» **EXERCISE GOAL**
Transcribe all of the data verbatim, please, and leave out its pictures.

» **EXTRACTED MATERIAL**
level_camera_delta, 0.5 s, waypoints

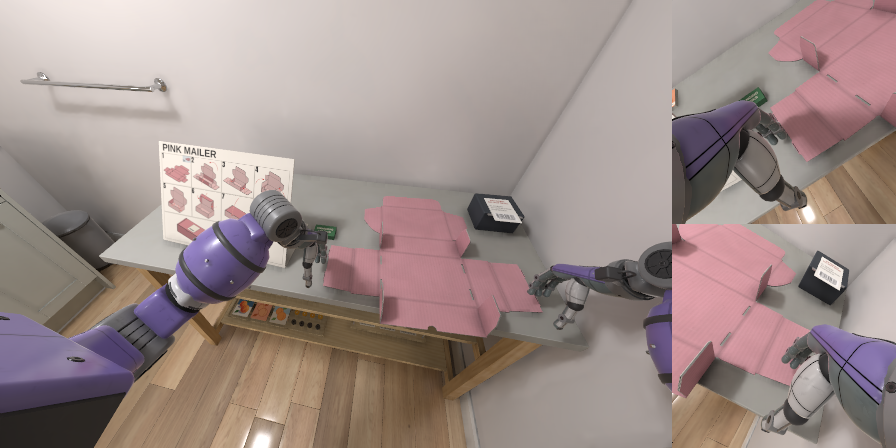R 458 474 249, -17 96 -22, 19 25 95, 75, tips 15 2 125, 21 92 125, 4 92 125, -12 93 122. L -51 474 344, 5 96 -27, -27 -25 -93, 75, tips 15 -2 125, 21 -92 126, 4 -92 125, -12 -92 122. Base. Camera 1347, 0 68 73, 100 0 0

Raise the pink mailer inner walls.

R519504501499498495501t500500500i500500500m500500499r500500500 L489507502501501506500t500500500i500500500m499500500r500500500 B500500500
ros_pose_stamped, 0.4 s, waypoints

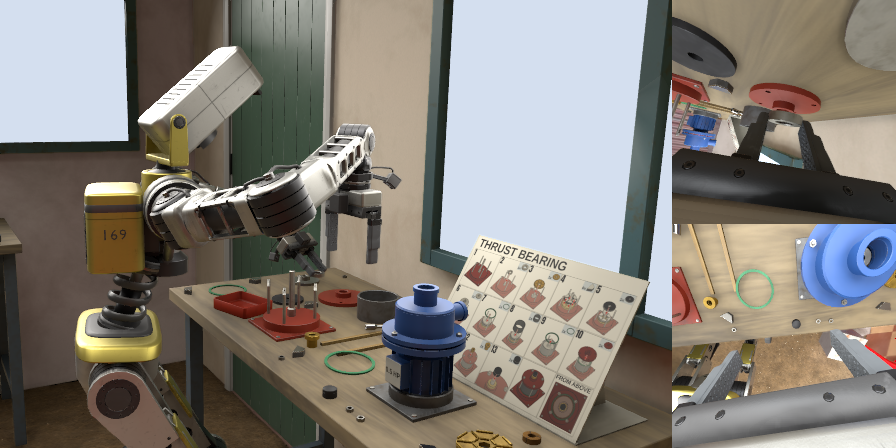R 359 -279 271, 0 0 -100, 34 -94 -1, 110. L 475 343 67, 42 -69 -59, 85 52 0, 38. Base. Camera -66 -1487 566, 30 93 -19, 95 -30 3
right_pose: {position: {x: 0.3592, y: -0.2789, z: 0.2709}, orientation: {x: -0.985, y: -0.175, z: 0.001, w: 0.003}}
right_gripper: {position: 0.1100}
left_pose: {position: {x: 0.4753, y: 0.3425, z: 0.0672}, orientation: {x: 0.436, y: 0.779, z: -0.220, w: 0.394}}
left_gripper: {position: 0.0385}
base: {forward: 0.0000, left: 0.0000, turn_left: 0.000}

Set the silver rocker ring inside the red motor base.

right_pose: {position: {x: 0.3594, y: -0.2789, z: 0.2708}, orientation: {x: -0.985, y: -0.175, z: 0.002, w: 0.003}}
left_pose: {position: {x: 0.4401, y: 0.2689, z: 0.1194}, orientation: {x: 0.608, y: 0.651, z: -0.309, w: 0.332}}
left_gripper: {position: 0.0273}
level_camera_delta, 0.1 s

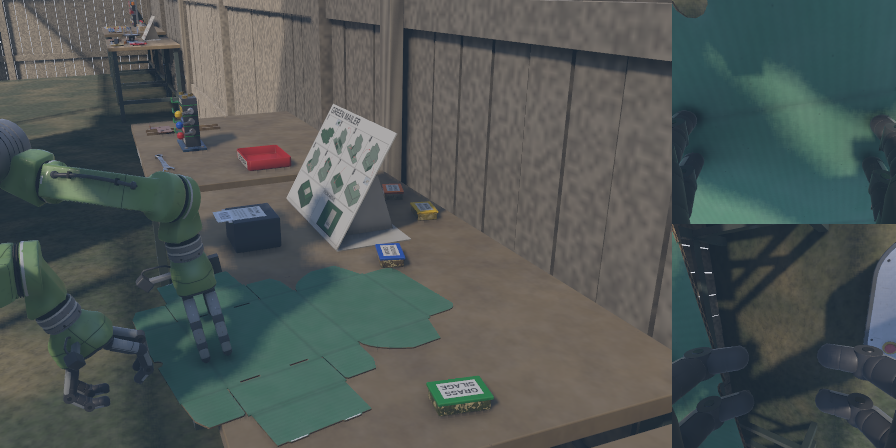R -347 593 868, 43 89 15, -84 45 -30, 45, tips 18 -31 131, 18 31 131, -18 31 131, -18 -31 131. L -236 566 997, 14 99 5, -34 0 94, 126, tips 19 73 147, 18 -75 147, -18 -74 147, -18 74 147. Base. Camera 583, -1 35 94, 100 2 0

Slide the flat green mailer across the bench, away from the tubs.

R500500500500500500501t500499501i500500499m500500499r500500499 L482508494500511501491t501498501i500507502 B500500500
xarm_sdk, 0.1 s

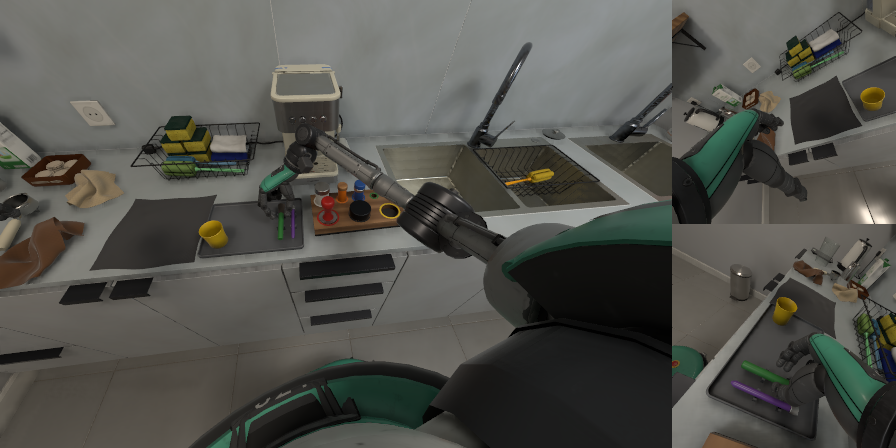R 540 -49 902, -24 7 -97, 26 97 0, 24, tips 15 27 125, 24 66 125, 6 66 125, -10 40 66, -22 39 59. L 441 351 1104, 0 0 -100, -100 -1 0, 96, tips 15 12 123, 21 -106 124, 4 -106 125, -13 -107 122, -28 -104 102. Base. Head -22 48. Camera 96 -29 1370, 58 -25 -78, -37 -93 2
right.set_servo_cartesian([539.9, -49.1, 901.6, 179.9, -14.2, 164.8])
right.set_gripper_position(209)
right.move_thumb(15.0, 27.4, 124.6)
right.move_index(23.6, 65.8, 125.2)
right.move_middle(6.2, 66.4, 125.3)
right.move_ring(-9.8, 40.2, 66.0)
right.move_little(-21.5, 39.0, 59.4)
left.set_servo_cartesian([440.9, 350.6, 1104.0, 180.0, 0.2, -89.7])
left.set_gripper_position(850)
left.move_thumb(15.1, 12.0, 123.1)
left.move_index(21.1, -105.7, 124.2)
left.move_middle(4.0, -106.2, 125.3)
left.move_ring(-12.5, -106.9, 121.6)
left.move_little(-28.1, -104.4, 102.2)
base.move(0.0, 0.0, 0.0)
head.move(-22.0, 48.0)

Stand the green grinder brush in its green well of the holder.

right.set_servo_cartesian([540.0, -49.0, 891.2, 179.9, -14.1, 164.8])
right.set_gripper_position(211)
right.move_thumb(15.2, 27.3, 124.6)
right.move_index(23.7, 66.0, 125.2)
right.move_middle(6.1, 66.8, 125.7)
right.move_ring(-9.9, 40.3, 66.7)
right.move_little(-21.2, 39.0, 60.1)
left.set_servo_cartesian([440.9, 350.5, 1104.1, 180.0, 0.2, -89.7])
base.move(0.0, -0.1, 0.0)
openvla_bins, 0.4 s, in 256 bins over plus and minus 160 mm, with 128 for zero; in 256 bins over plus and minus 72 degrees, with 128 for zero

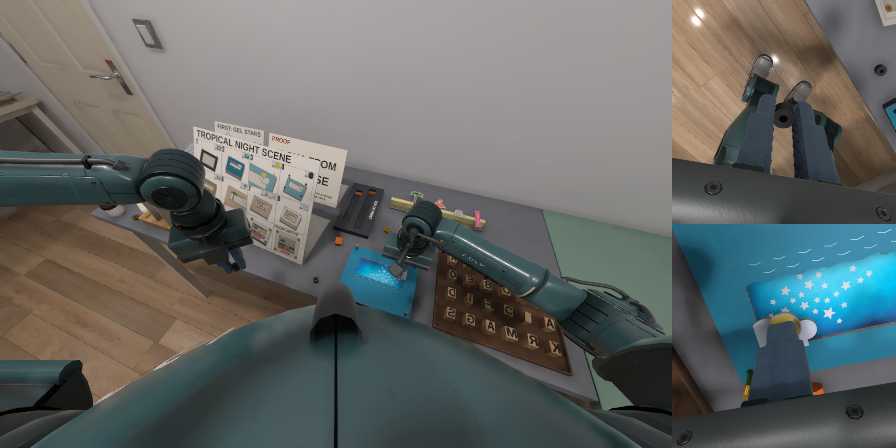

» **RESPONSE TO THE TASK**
level_camera_delta, 0.5 s, waypoints

R 458 474 249, -17 96 -22, 19 25 95, 75, tips 15 2 125, 21 92 125, 4 92 125, -12 93 122. L -51 474 344, 5 96 -27, -27 -25 -93, 75, tips 15 -2 125, 21 -92 126, 4 -92 125, -12 -92 122. Base. Camera 1347, 0 68 73, 100 0 0

Raise the pink mailer inner walls.

R519504501499498495501t500500500i500500500m500500499r500500500 L489507502501501506500t500500500i500500500m499500500r500500500 B500500500
ros_pose_stamped, 0.4 s, waypoints

R 359 -279 271, 0 0 -100, 34 -94 -1, 110. L 475 343 67, 42 -69 -59, 85 52 0, 38. Base. Camera -66 -1487 566, 30 93 -19, 95 -30 3
right_pose: {position: {x: 0.3592, y: -0.2789, z: 0.2709}, orientation: {x: -0.985, y: -0.175, z: 0.001, w: 0.003}}
right_gripper: {position: 0.1100}
left_pose: {position: {x: 0.4753, y: 0.3425, z: 0.0672}, orientation: {x: 0.436, y: 0.779, z: -0.220, w: 0.394}}
left_gripper: {position: 0.0385}
base: {forward: 0.0000, left: 0.0000, turn_left: 0.000}

Set the silver rocker ring inside the red motor base.

right_pose: {position: {x: 0.3594, y: -0.2789, z: 0.2708}, orientation: {x: -0.985, y: -0.175, z: 0.002, w: 0.003}}
left_pose: {position: {x: 0.4401, y: 0.2689, z: 0.1194}, orientation: {x: 0.608, y: 0.651, z: -0.309, w: 0.332}}
left_gripper: {position: 0.0273}
level_camera_delta, 0.1 s

R -347 593 868, 43 89 15, -84 45 -30, 45, tips 18 -31 131, 18 31 131, -18 31 131, -18 -31 131. L -236 566 997, 14 99 5, -34 0 94, 126, tips 19 73 147, 18 -75 147, -18 -74 147, -18 74 147. Base. Camera 583, -1 35 94, 100 2 0

Slide the flat green mailer across the bench, away from the tubs.

R500500500500500500501t500499501i500500499m500500499r500500499 L482508494500511501491t501498501i500507502 B500500500
xarm_sdk, 0.1 s

R 540 -49 902, -24 7 -97, 26 97 0, 24, tips 15 27 125, 24 66 125, 6 66 125, -10 40 66, -22 39 59. L 441 351 1104, 0 0 -100, -100 -1 0, 96, tips 15 12 123, 21 -106 124, 4 -106 125, -13 -107 122, -28 -104 102. Base. Head -22 48. Camera 96 -29 1370, 58 -25 -78, -37 -93 2
right.set_servo_cartesian([539.9, -49.1, 901.6, 179.9, -14.2, 164.8])
right.set_gripper_position(209)
right.move_thumb(15.0, 27.4, 124.6)
right.move_index(23.6, 65.8, 125.2)
right.move_middle(6.2, 66.4, 125.3)
right.move_ring(-9.8, 40.2, 66.0)
right.move_little(-21.5, 39.0, 59.4)
left.set_servo_cartesian([440.9, 350.6, 1104.0, 180.0, 0.2, -89.7])
left.set_gripper_position(850)
left.move_thumb(15.1, 12.0, 123.1)
left.move_index(21.1, -105.7, 124.2)
left.move_middle(4.0, -106.2, 125.3)
left.move_ring(-12.5, -106.9, 121.6)
left.move_little(-28.1, -104.4, 102.2)
base.move(0.0, 0.0, 0.0)
head.move(-22.0, 48.0)

Stand the green grinder brush in its green well of the holder.

right.set_servo_cartesian([540.0, -49.0, 891.2, 179.9, -14.1, 164.8])
right.set_gripper_position(211)
right.move_thumb(15.2, 27.3, 124.6)
right.move_index(23.7, 66.0, 125.2)
right.move_middle(6.1, 66.8, 125.7)
right.move_ring(-9.9, 40.3, 66.7)
right.move_little(-21.2, 39.0, 60.1)
left.set_servo_cartesian([440.9, 350.5, 1104.1, 180.0, 0.2, -89.7])
base.move(0.0, -0.1, 0.0)
openvla_bins, 0.4 s, in 256 bins over plus and minus 160 mm, with 128 for zero; in 256 bins over plus and minus 72 degrees, with 128 for zero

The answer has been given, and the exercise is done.